This study focuses on a drying system consisting of a flat air solar collector coupled longitudinally to a drying chamber in the climatic conditions of tropical regions and the case of Togo was presented. The study was carried out using mathematical models obtained by writing the laws of energy conservation in the different components of the system. Simulations were achieved using experimental measurements of daily solar radiation and ambient temperature on a typical day in Lomé (Togo). The results highlight the importance of solar radiation and the use of fins on the performance of the drying system. It reveals that an optimal range of solar daily radiation for the proposed insulator for drying is 400 W/m2 to 1000W/m2, with an ambient air speed of 1.5 m/s to 4.5 m /s and a temperature variation of 20°C to 45°C.
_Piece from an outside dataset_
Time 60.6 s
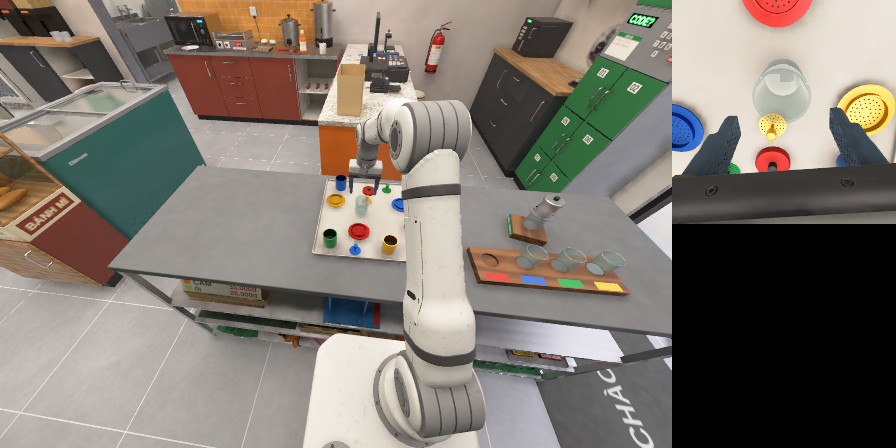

Traditional drying, which is often done on the ground in the open air, is the most widely utilized method in developing nations since it is the simplest and cheapest form of food preservation [1-7] 1. Plants, seeds, vegetables, fruits, meat, fish, and other agricultural commodities have been preserved using traditional open-air solar drying methods for generations 2, 6. Because of the need for a vast area, the risk of quality degradation, air pollution, and bird and insect infestation, and intrinsic problems in managing the drying process, open-air drying has been increasingly limited during the last few decades 7, 8. Solar thermal technology is quickly gaining traction as an energy-saving strategy in agricultural applications where sunlight is abundant. Solar energy is favored above other alternative energy sources like the wind because it is abundant, inexhaustible, and nonpolluting 7. Such data is also required for the most efficient design and study of solar energy conversion devices 1. Alternative energy sources must be used to replace nonrenewable and polluting fossil fuels to meet the present rising energy demand and growing environmental concerns. Alternative energy sources include solar energy.
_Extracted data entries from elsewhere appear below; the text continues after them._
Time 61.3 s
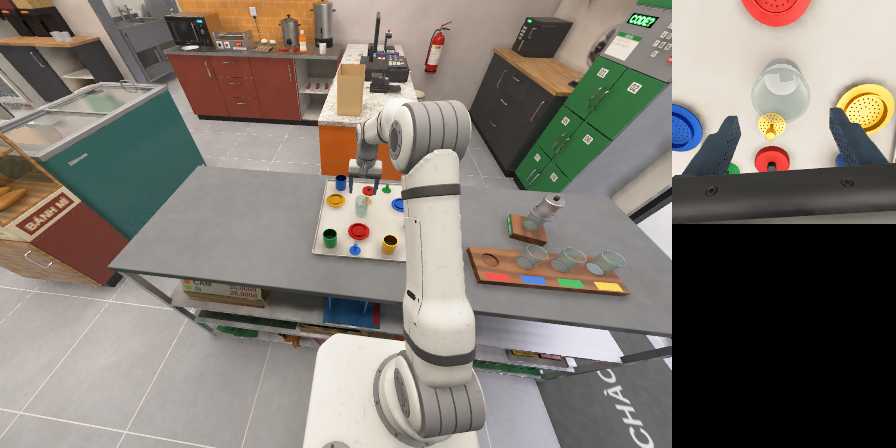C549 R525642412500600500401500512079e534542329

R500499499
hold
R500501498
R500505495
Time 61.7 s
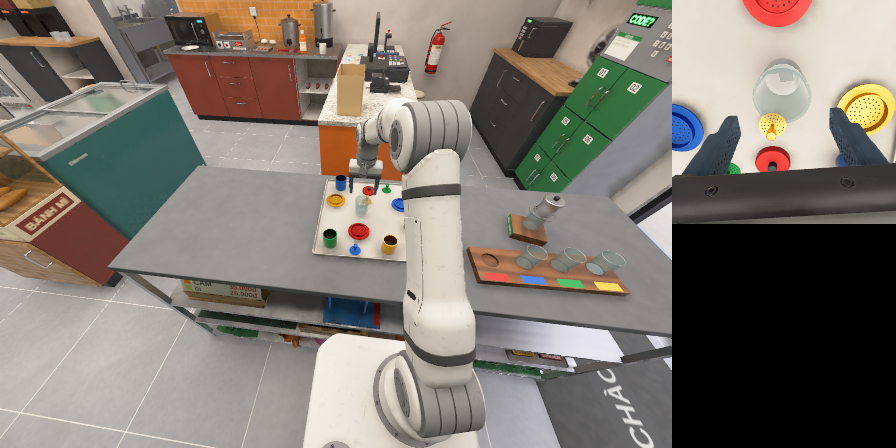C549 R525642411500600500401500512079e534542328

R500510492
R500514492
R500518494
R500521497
Solar dryers are easy to build with locally available tools and materials and can operate by natural convection. Drying requires energy and heat depending on the humidity content of the air, the drying system used, the drying temperature, the specifics of the product concerned (thickness, surface area, and air resistance), and the humidity contained in the element to be dried [9-14] 9. The performance of the dryer directly depends on the amount of irradiation and the humidity of the place of use. Finally, solar drying has become a practical solution with several advantages.
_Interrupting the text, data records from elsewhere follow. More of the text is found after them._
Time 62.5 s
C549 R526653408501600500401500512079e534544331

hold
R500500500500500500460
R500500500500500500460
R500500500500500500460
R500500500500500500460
Currently, calculations for the construction of dryers are made on an empirical basis, especially given by the experience of the manufacturer. The objective of this work is the thermal study of a mixed solar dryer to characterize its effectiveness in drying agricultural products in climatic conditions in tropical regions. A simulation model is developed based on a thermodynamic approach to the elements and conditions involved in which the external climatic conditions (solar radiation, external temperature, relative air humidity) are variable over time.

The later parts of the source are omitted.